4. Le duc de Brunswick.—Le prince a participé au pillage du même château, près de Liége.
6. Le maréchal von der Goltz, gouverneur militaire de Belgique.—Dans un arrêté signé de lui et affiché le 5 octobre 1914 à Bruxelles, le maréchal a édicté la peine de mort contre les habitants, coupables ou non, des endroits près desquels le télégraphe aurait été coupé ou le chemin de fer détruit.

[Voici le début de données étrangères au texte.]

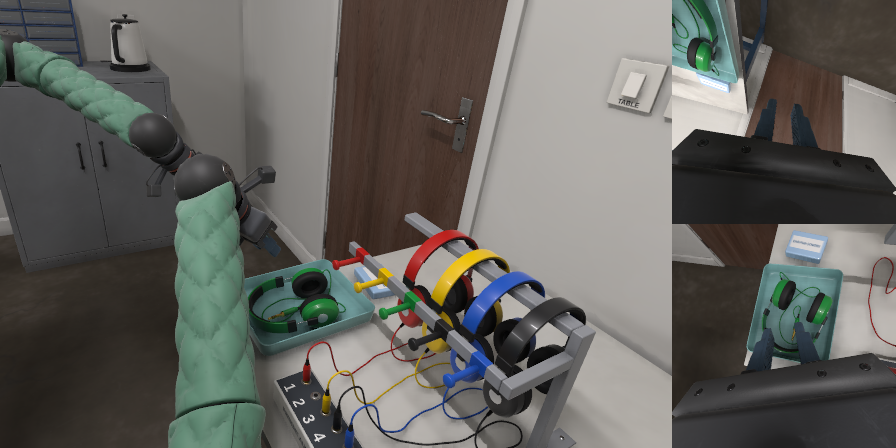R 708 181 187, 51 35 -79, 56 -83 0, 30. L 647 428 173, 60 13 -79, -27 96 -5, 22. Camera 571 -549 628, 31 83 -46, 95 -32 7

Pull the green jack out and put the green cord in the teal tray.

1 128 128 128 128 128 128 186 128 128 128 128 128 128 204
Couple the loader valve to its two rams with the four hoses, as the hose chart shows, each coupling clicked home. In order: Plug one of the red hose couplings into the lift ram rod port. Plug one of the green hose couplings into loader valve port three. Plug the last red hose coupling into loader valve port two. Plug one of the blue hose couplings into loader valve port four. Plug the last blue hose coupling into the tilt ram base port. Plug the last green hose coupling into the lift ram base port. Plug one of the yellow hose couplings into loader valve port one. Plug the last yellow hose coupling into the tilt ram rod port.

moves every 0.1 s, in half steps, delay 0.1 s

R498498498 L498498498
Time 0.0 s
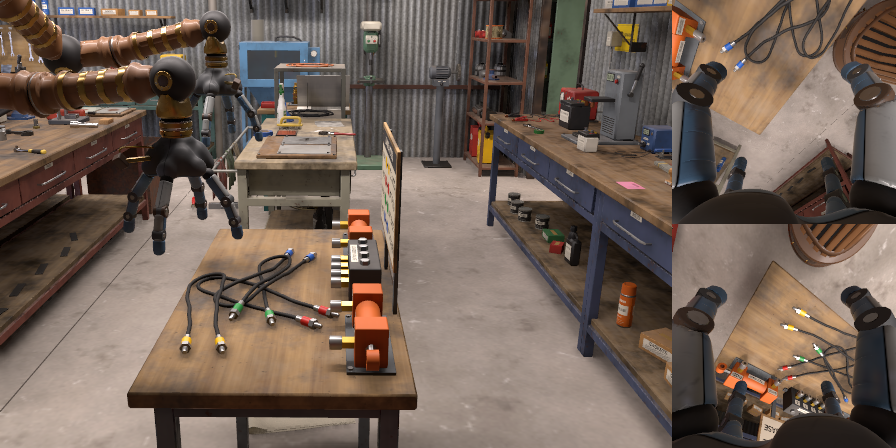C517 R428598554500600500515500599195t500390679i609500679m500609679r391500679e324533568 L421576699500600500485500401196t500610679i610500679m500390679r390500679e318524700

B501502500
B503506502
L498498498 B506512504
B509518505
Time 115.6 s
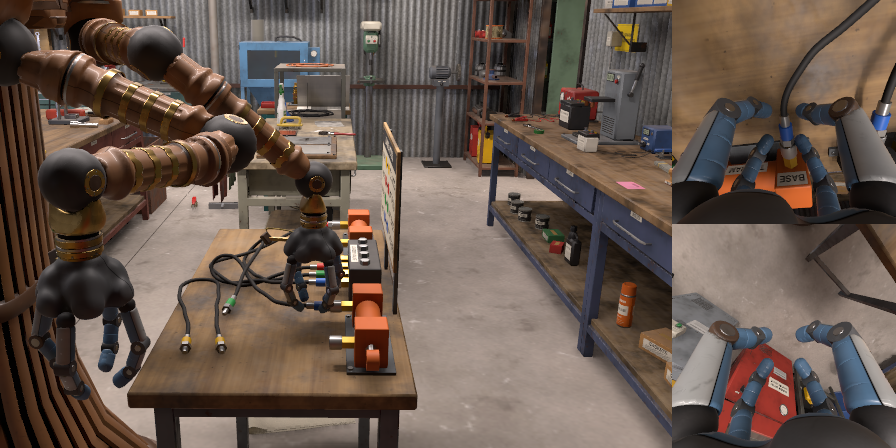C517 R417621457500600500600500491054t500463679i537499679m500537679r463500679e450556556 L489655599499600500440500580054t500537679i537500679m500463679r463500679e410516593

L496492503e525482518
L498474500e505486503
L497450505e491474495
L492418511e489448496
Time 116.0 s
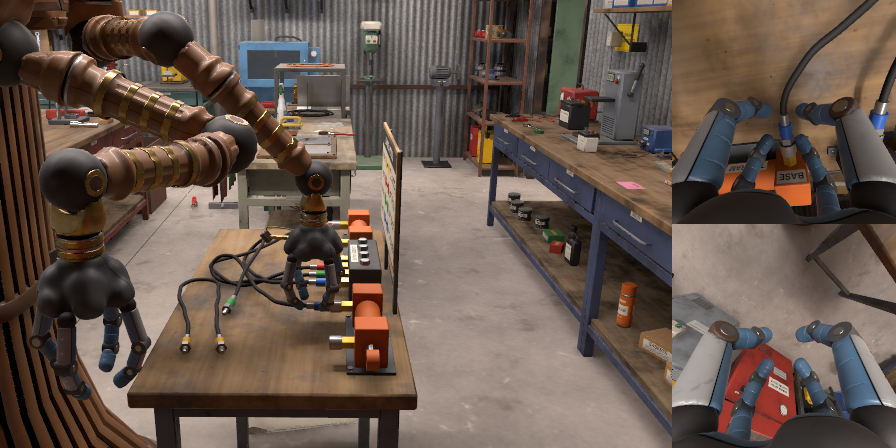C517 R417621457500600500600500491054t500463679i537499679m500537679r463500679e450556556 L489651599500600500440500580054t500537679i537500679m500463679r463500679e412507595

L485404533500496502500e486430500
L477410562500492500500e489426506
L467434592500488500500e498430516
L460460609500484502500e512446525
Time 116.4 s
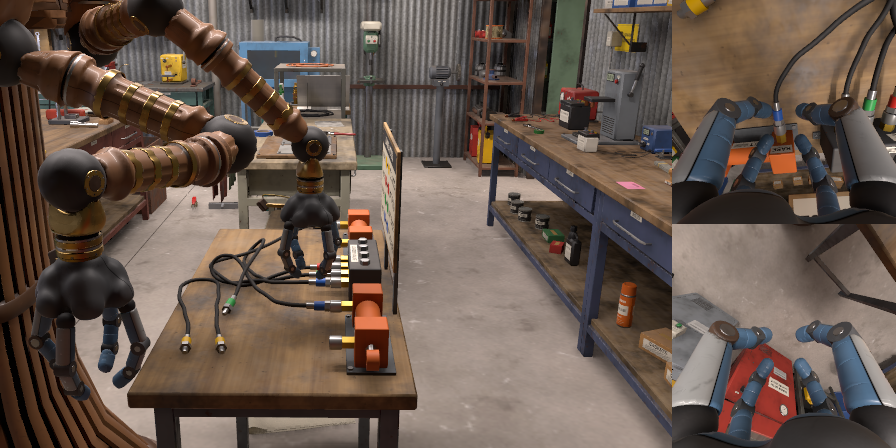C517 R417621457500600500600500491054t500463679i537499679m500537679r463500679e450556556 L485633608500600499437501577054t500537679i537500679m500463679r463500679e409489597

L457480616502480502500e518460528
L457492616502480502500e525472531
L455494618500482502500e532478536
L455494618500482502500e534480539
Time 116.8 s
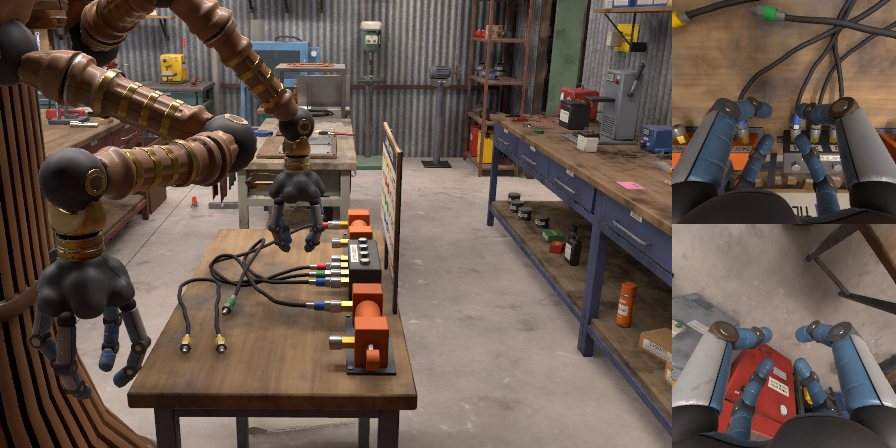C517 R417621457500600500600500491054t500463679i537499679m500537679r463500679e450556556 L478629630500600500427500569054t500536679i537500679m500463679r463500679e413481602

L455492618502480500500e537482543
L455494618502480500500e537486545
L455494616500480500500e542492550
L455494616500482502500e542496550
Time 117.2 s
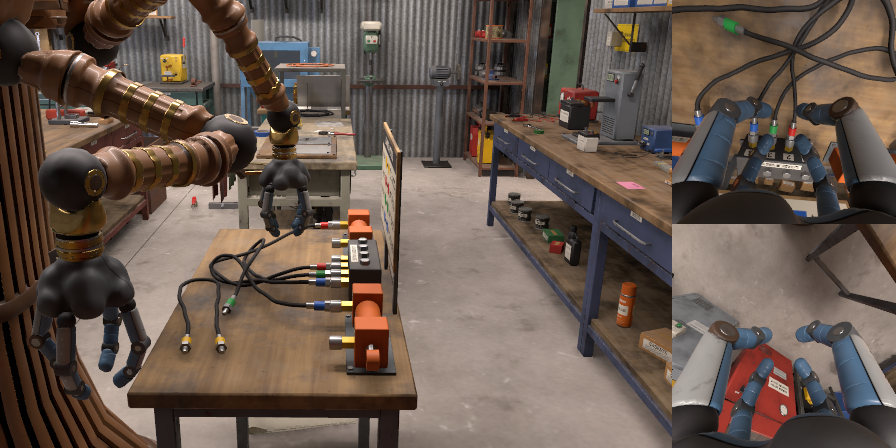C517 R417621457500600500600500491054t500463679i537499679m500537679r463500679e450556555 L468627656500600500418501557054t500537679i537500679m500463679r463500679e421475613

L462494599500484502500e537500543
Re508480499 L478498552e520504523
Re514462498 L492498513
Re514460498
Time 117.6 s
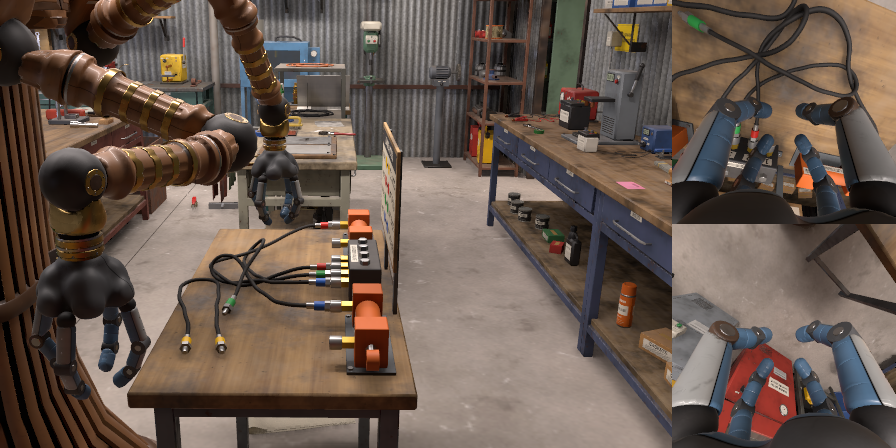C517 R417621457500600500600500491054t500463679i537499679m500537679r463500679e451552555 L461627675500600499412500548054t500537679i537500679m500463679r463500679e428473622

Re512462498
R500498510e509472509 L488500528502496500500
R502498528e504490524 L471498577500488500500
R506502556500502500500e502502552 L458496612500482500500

7. Le général de Bülow, commandant en chef la deuxième armée allemande.—Ce général a ordonné le premier bombardement de Reims; le 22 août, après le sac d'Andenne, il a fait afficher ceci: «C'est avec mon consentement que le général en chef a fait brûler toute la localité et que cent personnes environ ont été fusillées.» Le 25 août, à Namur, autre proclamation de sa main, où on lisait: «Les soldats belges et français doivent être livrés comme prisonniers de guerre avant quatre heures, devant la prison. Les citoyens qui n'obéiront pas, seront condamnés aux travaux forcés à perpétuité en Allemagne. L'inspection sévère des immeubles commencera à quatre heures. Tout soldat trouvé sera immédiatement fusillé. Armes, poudre, dynamite, doivent être remis à quatre heures. Peine: fusillade. Toutes les rues seront occupées par une garde allemande, qui prendra dix otages dans chaque rue. Si un attentat se produit dans la rue, les dix otages seront fusillés.»
19. Le général Sixtus d'Arnim, commandant le quatrième corps d'armée allemand.—Il frappe la ville de Bruxelles et la province de Brabant de la monstrueuse contribution de guerre de 500 millions de francs.
20. Le général von Bissing, commandant le septième corps d'armée allemand.—Dans une proclamation adressée à ses troupes en Belgique, il leur dit que «lorsque les civils se permettent de tirer sur nous, les innocents doivent périr avec les coupables»; que «les autorités allemandes ont dit à différentes reprises dans leurs communications aux troupes que l'on ne devait pas épargner des vies humaines dans la répression de ces faits»; que «sans doute il est regrettable que des maisons, des villages florissants, même des villes entières soient détruits, mais cela ne peut nous laisser entraîner à des sentiments de pitié déplacée. Tout cela ne vaut pas la vie d'un seul soldat allemand.»
21. Le général de Doehm, commandant le IXe corps d'armée allemand.—Comme un journaliste américain, du World, lui disait avoir vu, ainsi que M. Gibson, secrétaire de la légation des États-Unis à Bruxelles, des cadavres de femmes et d'enfants mutilés à Louvain, ce général a répondu que de tels faits étaient «inévitables dans les combats de rues» Le journaliste américain observa qu'un cadavre de femme avait les pieds et les mains coupés, que celui d'un vieillard montrait vingt-deux coups de baïonnette au visage, que celui d'un vieillard avait été trouvé pendu par les mains aux poutres de sa maison, et qu'on l'avait brûlé vivant en allumant le feu par dessous. Le général de Doehm s'est borné à répondre qu'il n'en était pas responsable.
22. Le baron de Mirbach.—Il participa, avec le prince Eitel et le duc de Brunswick, au pillage d'un château, près de Liége.
23. Le duc de Gronau.—Après que le château de Villers-Notre-Dame en Belgique eut été occupé par son état-major, lui-même y fit saisir 146 couverts, 236 cuillers de vermeil, 3 montres en or, 62 poules, 32 canards, des habits de soirée, des œuvres d'art et quantité de linge d'enfant, qui furent emmenés en Allemagne.
36. Le lieutenant-colonel Blegen.—Il ordonna les massacres et le sac de Dinant.
37. Le major Botzwitz.—Il ordonna à ses troupes l'achèvement des blessés et le meurtre des prisonniers de guerre.